Frequency Capping
A limit on how often the same user sees an ad within a given period. Frequency caps reduce ad fatigue, wasted impressions, and the negative brand effects of overexposure.
How Frequency Capping works in practice
Frequency Capping matters most when teams are trying to make better decisions around paid campaigns, auction dynamics, targeting control, and media efficiency. The short definition gives the surface meaning, but the practical value comes from knowing when this concept should actually influence strategy and when it should not.
In real-world work, Frequency Capping is rarely important on its own. It usually becomes useful when paired with cleaner measurement, stronger page or funnel structure, and a clear understanding of what business outcome needs to improve. It is closely connected to Creative Fatigue, Remarketing, CPM because those concepts usually shape how Frequency Capping is measured or applied in practice.
A good way to use Frequency Capping is to treat it as a decision aid rather than a vanity number. If it helps explain why performance is improving, stalling, or getting more expensive, it is useful. If it is being tracked without any operational consequence, it is probably being overvalued.

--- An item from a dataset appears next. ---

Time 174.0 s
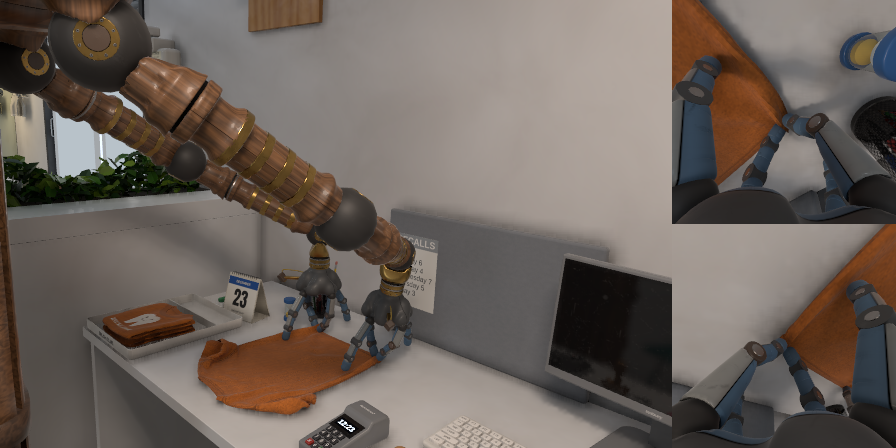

This term sits in the Paid Media category, which means it is most useful when evaluating paid campaigns, auction dynamics, targeting control, and media efficiency. The goal is not to memorize the label. The goal is to know when it should change a decision, a page, a campaign, or a measurement setup.
Related terms
Creative fatigue happens when an audience sees the same ad too often and engagement begins to decline. Rising frequency paired with falling CTR or conversion rate is usually a sign that fresh creative is needed.
Serving ads to users who have previously visited your website or interacted with your brand. Remarketing audiences typically convert at a higher rate and lower CPA than cold audiences, making it a high-ROAS channel.
The cost per one thousand ad impressions. Common in display and social advertising where brand awareness is the goal. CPM = (Total Spend ÷ Total Impressions) × 1,000.